In another imaging study of 48 people, published in the Proceedings of the National Academy of Sciences, scientists showed that smoking marijuana increases the risk of depression, anxiety, restlessness, and other “negative” emotions.

They showed it in an interesting way, by looking at how the brains of study participants – pot smokers and controls – reacted to dopamine, the “feel-good” neurotransmitter (brain chemical) that affects your emotions, your movements, your ability to sense pleasure and pain, to learn, to pay attention, and to think.  Dopamine affects your mood, your sleep, and your memory, too.   

Dopamine is also part of your brain’s reward system.  Eat a sugary snack: get a hit of dopamine.  Do cocaine:  get a hit of dopamine. 

The ADHD drug Ritalin, a stimulant, raises the levels of dopamine in the brain, too, and this is what the researchers used in the study.
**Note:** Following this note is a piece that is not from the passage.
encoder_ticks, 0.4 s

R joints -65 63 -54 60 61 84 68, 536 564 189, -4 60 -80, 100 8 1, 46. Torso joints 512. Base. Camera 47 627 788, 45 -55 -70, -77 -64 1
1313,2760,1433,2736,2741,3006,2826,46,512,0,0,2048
The pot smokers met the criteria for marijuana “abuse or dependence.”  That is, they smoked a lot of pot.  In personality tests and brain scans, the pot smokers had “significantly blunted” responses to dopamine compared with controls.  They were more lethargic, apathetic, anxious, and depressed.  Psychiatrist Nora Volkow said the scientists believe dopamine has a “downstream effect” in another area of the brain called the striatum, where your motivation comes from.

The study’s authors expressed their concern that “moves to legalize marijuana highlight the urgency to investigate effects of chronic marijuana in the human brain.” 

They used the word “urgency” because they are worried that people may be doing themselves significant harm.   

Here are some things to think about:

Another study from Imperial College London found that long-term pot use destroys dopamine.  Dopamine levels decline as we age, already; they also decline in Parkinson’s disease. 

People who already have a history of depression might not be ideally suited for marijuana.

People with a higher risk of stroke (high blood pressure, high cholesterol, prior heart disease, a history of TIA, or cerebrovascular disease) should not use marijuana because it will almost certainly diminish circulation even further and this could make them more likely to get dementia.